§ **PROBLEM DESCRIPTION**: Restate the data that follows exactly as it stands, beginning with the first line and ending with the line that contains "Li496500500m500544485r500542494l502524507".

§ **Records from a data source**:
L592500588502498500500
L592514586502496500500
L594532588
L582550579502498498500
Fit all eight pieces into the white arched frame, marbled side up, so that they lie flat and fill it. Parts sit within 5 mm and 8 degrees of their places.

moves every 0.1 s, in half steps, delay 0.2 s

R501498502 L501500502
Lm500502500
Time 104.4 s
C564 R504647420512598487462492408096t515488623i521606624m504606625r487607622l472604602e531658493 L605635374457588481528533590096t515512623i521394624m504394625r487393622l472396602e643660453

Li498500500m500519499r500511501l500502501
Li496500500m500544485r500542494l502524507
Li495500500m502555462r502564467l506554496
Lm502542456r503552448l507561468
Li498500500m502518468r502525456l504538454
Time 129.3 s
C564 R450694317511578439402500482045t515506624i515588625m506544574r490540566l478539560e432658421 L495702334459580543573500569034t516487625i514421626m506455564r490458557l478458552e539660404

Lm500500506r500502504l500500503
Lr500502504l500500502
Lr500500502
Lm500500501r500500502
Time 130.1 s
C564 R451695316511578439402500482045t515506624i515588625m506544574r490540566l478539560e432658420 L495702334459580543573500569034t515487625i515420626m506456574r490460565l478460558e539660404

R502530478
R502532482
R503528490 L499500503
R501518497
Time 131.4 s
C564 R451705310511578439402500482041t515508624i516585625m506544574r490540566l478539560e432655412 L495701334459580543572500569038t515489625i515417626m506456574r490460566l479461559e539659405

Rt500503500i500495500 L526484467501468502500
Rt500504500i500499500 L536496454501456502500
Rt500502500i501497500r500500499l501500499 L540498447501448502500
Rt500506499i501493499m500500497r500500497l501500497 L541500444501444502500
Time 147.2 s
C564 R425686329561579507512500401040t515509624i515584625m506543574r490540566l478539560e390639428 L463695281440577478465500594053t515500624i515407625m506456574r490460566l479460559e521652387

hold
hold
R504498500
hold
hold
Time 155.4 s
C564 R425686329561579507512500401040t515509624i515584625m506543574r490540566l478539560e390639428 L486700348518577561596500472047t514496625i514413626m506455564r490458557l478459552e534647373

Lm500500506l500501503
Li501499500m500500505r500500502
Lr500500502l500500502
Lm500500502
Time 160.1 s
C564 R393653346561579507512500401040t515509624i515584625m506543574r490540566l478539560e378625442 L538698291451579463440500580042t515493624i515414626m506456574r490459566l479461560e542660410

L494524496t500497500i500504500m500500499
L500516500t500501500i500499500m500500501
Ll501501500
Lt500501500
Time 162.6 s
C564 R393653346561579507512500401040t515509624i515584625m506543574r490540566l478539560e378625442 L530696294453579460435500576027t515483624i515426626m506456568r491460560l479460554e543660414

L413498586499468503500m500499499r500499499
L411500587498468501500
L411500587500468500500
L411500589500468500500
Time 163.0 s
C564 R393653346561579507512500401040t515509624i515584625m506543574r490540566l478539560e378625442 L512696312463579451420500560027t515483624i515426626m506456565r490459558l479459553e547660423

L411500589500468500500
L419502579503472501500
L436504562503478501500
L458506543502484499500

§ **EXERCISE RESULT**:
L592500588502498500500
L592514586502496500500
L594532588
L582550579502498498500
Fit all eight pieces into the white arched frame, marbled side up, so that they lie flat and fill it. Parts sit within 5 mm and 8 degrees of their places.

moves every 0.1 s, in half steps, delay 0.2 s

R501498502 L501500502
Lm500502500
Time 104.4 s
C564 R504647420512598487462492408096t515488623i521606624m504606625r487607622l472604602e531658493 L605635374457588481528533590096t515512623i521394624m504394625r487393622l472396602e643660453

Li498500500m500519499r500511501l500502501
Li496500500m500544485r500542494l502524507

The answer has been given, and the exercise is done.